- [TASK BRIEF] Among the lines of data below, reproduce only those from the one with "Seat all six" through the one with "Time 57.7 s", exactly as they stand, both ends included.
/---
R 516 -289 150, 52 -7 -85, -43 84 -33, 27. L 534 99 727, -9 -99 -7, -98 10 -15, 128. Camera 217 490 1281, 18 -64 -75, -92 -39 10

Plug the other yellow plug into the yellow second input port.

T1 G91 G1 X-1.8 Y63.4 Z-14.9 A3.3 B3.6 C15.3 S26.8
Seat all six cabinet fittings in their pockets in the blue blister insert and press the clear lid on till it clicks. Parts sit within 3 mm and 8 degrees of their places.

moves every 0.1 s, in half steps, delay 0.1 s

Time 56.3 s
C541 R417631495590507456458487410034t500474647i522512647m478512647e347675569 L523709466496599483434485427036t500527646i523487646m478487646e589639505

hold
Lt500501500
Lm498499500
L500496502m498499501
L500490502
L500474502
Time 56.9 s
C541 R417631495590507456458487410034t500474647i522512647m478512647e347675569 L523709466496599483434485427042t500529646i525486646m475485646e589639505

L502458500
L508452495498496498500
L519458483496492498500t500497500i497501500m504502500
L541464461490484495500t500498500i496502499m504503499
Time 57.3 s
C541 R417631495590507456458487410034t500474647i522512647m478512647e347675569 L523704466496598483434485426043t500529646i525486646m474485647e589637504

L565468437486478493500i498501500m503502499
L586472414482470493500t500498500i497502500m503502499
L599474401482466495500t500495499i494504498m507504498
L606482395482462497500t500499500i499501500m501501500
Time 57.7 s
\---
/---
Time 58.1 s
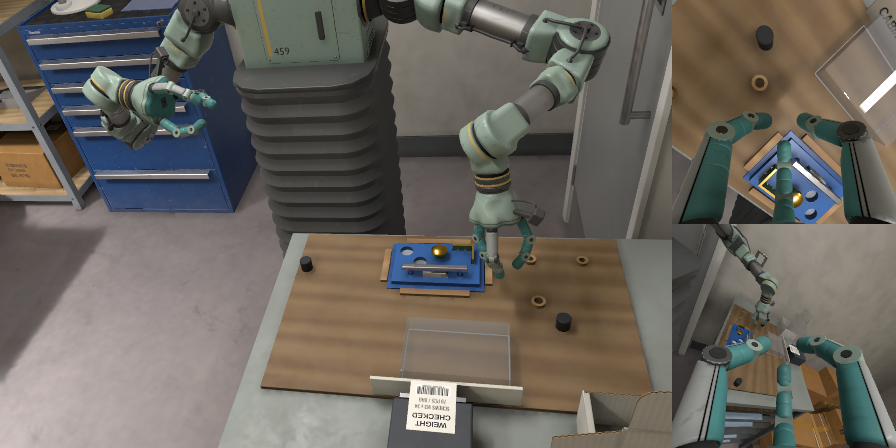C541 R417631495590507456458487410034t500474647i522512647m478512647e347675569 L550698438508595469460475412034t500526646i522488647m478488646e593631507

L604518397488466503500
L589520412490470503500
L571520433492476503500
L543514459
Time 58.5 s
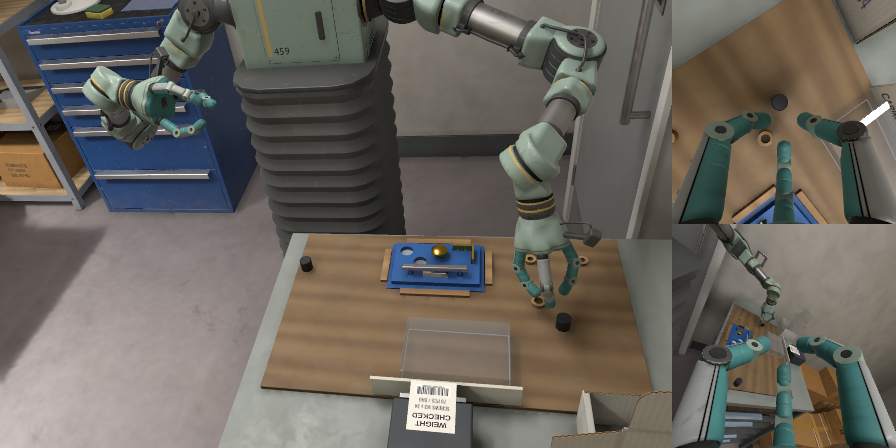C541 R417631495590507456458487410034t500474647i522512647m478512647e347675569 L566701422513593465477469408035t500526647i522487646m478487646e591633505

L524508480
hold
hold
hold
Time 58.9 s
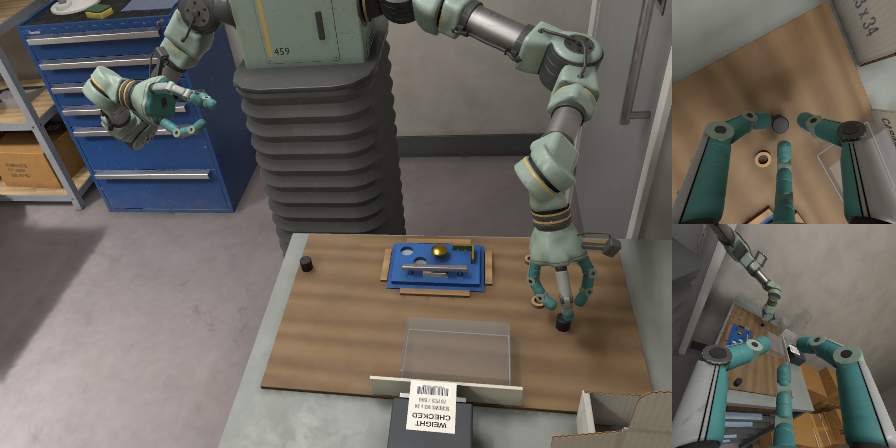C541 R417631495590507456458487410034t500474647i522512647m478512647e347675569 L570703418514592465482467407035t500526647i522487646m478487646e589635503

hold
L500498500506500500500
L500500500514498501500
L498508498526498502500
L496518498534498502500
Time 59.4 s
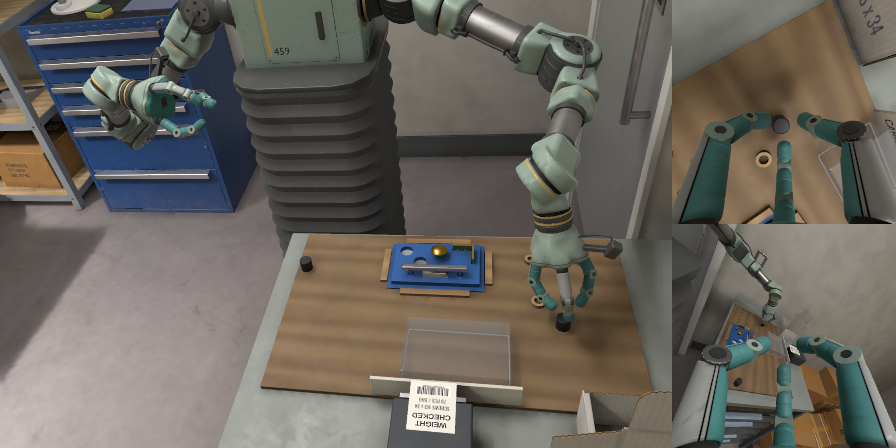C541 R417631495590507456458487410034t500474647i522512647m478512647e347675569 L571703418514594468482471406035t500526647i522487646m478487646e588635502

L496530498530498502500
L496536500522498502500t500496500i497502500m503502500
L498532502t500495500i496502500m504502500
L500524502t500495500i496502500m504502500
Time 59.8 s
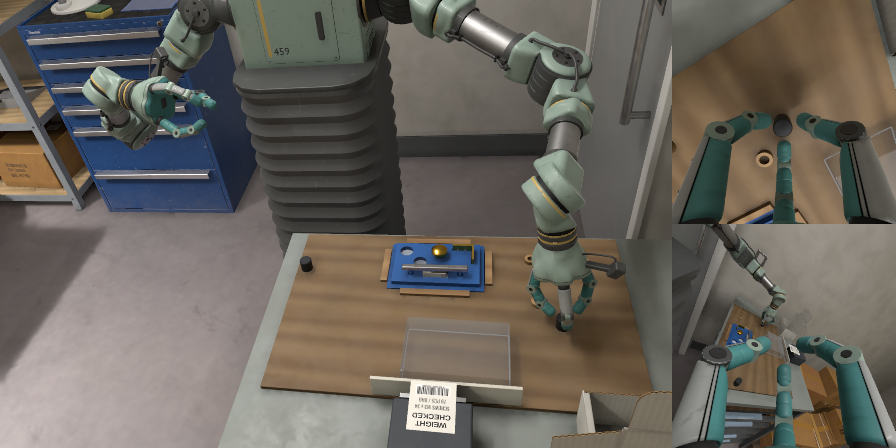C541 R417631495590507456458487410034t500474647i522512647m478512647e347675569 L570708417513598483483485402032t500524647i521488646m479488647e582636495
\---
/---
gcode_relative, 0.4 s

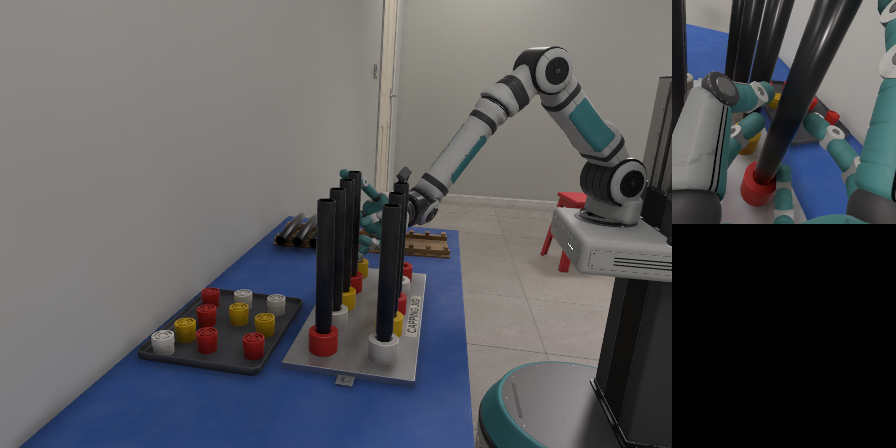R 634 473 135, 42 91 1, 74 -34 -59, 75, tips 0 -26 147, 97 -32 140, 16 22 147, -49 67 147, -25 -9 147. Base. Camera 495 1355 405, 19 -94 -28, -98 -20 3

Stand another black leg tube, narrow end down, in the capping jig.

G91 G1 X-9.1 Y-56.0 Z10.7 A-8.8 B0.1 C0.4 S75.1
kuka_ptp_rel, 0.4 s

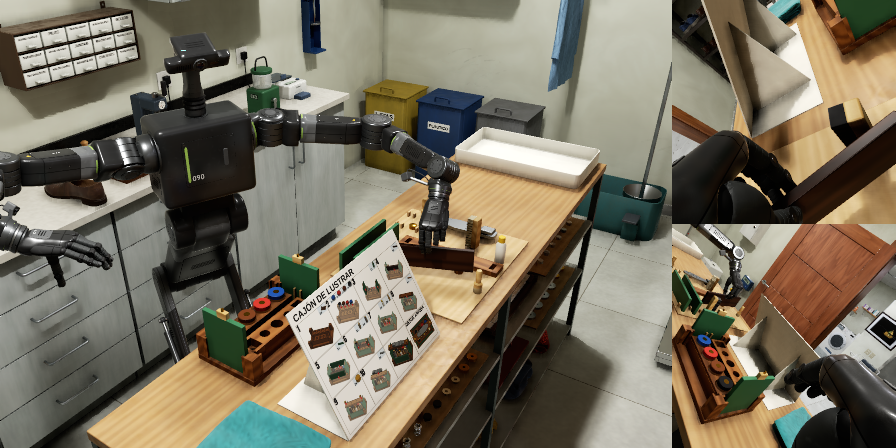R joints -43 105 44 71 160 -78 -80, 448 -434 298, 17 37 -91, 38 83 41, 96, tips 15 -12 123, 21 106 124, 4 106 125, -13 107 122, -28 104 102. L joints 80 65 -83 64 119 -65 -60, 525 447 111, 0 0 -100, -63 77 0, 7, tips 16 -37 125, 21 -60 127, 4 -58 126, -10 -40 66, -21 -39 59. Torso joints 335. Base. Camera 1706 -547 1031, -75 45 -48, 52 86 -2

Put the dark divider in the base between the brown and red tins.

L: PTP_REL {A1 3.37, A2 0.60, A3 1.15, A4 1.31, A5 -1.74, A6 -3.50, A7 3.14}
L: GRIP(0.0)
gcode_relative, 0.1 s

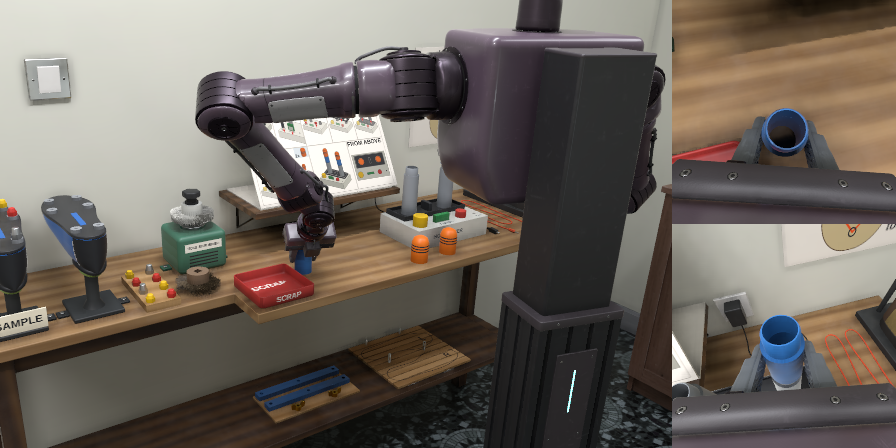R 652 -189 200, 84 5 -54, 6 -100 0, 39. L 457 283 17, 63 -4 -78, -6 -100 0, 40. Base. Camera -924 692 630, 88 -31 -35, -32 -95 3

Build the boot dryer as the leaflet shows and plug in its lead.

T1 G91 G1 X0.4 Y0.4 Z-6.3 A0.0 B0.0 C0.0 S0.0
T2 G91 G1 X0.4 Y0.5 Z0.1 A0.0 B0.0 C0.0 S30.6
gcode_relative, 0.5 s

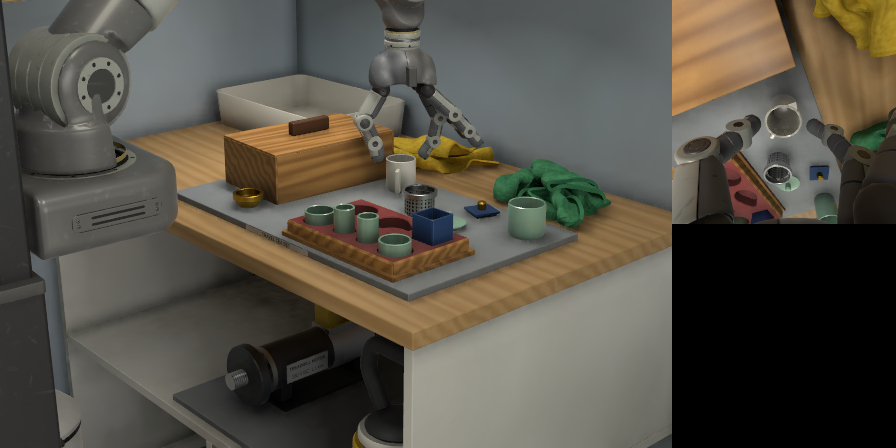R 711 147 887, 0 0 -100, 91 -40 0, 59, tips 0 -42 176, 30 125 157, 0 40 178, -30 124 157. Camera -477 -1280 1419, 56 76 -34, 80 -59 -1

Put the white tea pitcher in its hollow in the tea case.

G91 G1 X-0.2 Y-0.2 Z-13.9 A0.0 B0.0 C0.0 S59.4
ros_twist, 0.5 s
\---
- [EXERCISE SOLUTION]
Seat all six cabinet fittings in their pockets in the blue blister insert and press the clear lid on till it clicks. Parts sit within 3 mm and 8 degrees of their places.

moves every 0.1 s, in half steps, delay 0.1 s

Time 56.3 s
C541 R417631495590507456458487410034t500474647i522512647m478512647e347675569 L523709466496599483434485427036t500527646i523487646m478487646e589639505

hold
Lt500501500
Lm498499500
L500496502m498499501
L500490502
L500474502
Time 56.9 s
C541 R417631495590507456458487410034t500474647i522512647m478512647e347675569 L523709466496599483434485427042t500529646i525486646m475485646e589639505

L502458500
L508452495498496498500
L519458483496492498500t500497500i497501500m504502500
L541464461490484495500t500498500i496502499m504503499
Time 57.3 s
C541 R417631495590507456458487410034t500474647i522512647m478512647e347675569 L523704466496598483434485426043t500529646i525486646m474485647e589637504

L565468437486478493500i498501500m503502499
L586472414482470493500t500498500i497502500m503502499
L599474401482466495500t500495499i494504498m507504498
L606482395482462497500t500499500i499501500m501501500
Time 57.7 s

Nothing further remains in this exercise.